Join a family on an unforgettable road trip, as they witness the wonder of God’s world. And see how all of creation confirms what the Bible tells us: Jesus loves me, this I know.

Experience a day filled with wonder!

Whether it’s a morning sunrise that reminds us that God makes everything new… A frightening thunderstorm that shows us God’s power… A gentle snowfall that demonstrates God’s grace… Or nighttime crickets that help us rest in God’s peace…everywhere in creation, we see the craftsmanship of God, filling our world with His beauty and character!

What Is God Like?

By Rachel Held Evans

Children who are introduced to God, through attending church or having loved ones who speak about God, often have a lot of questions, including this ever-popular one: What is God like? The late Rachel Held Evans loved the Bible and loved showing God’s love through the words and pictures found in that ancient text. Through these pictures from the Bible, children see that God is like a shepherd, God is like a star, God is like a gardener, God is like the wind, and more. God is a comforter and support.

And whenever a child is unsure, What Is God Like? encourages young hearts to “think about what makes you feel safe, what makes you feel loved, and what makes you feel brave. That’s what God is like.”

When God Made You

By Matthew Paul Turner

YOU, you… God thinks about you.
God was thinking of you long before your debut.

From early on, children are looking to discover their place in the world and longing to understand how their personalities, traits, and talents fit in. The assurance that they are deeply loved and a unique creation in our big universe is certain to help them spread their wings and fly. 

Through playful, charming rhyme and vivid, fantastical illustrations, When God Made You inspires young readers to learn about their own special gifts and how they fit into God’s divine plan as they grow, explore, and begin to create for themselves. 

‘Cause when God made YOU, somehow God knew
That the world needed someone exactly like you!

Holy Troublemakers & Unconventional Saints

By Daneen Akers

“Holy Troublemakers & Unconventional Saints” is an illustrated children’s book about people of diverse faiths working for more love and justice in their corners of the world, even when that means rocking the religious boat. With original portraits from more than two dozen artists and engaging profiles of people from different faiths and different eras, these are stories that inspire, educate, challenge, and encourage. 
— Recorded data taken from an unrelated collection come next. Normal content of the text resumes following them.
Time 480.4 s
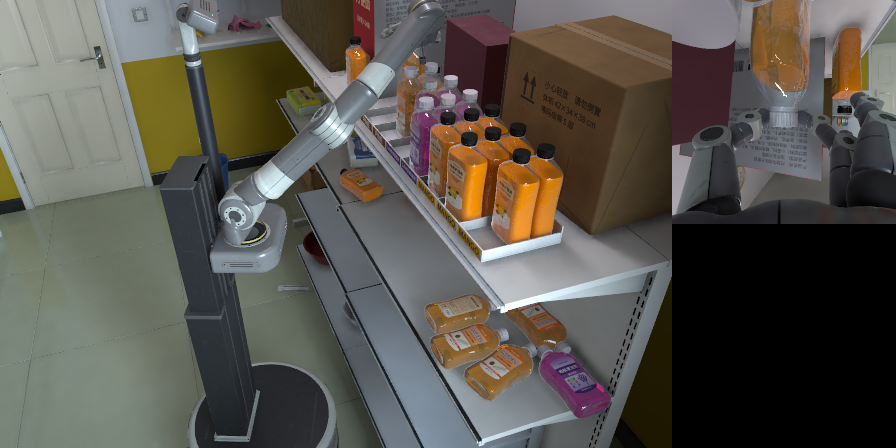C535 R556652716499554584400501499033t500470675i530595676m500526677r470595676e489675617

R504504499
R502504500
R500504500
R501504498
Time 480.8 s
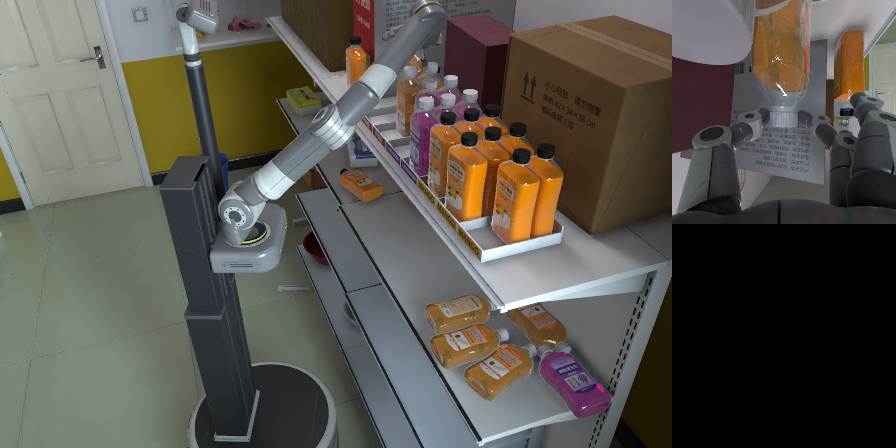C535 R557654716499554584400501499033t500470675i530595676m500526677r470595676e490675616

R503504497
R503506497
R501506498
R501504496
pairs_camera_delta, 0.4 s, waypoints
Some of the people featured in this book are well known, like the beloved St. Francis of Assisi (a favorite of Hufflepuffs everywhere for his love of animals), who gave up a wealthy inheritance to serve the poor, Rumi, the Sufi poet, and Thich Nhat Hanh the beloved teacher who developed the concept of engaged Buddhism. Some are well known, but the deep faith motivating their work is lesser known, such as Harriet Tubman, Florence Nightingale, and Mr. Rogers. Others are less known such as Bayard Rustin, an American Quaker whose role in the civil rights movement of the 1960s is often downplayed because he was a gay man; Maryam Molkara, an Iranian Muslim transgender rights advocate; and Regina Jonas, the first female rabbi to be ordained whose story was almost lost to history. 
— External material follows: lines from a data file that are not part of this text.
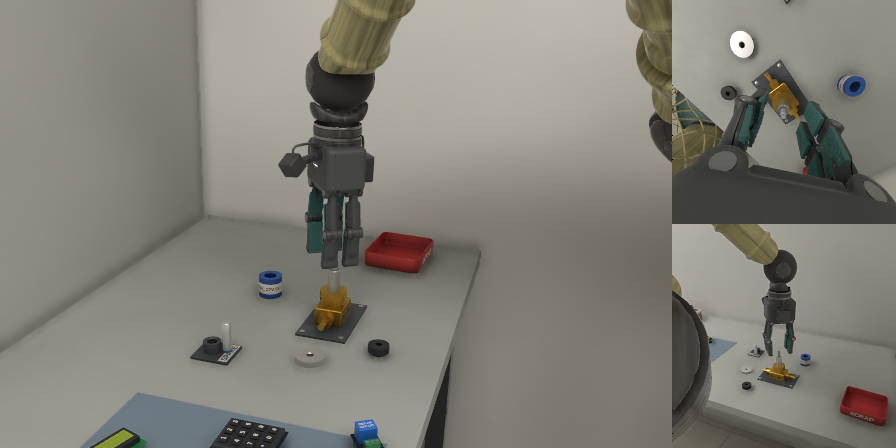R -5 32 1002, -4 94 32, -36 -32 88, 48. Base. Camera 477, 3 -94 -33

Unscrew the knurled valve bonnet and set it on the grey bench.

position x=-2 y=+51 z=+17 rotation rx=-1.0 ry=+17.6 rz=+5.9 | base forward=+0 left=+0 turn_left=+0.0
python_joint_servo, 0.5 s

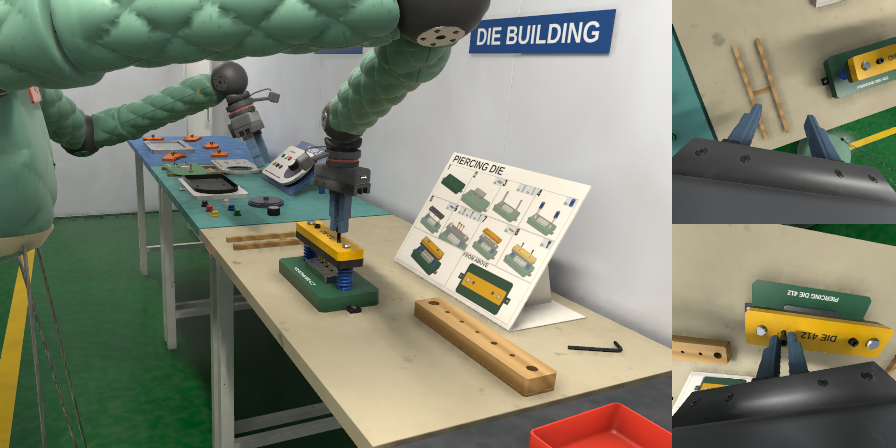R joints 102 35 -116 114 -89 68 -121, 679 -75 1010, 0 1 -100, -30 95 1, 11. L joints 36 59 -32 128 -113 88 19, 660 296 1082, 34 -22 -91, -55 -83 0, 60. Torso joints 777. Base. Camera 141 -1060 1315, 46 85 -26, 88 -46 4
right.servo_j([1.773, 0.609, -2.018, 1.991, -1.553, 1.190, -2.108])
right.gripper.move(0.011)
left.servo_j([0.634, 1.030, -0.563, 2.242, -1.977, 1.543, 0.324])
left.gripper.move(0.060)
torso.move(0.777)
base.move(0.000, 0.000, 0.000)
In particular, “Holy Troublemakers & Unconventional Saints” emphasizes the stories of women, LGBTQ, Black, Indigenous, and other people of color who are too often written out of religious narratives. These stories move us towards more love and a faith that works for the common good of us all. 

“Holy Troublemakers & Unconventional Saints” is a middle-grade nonfiction (ages 8 and up) book.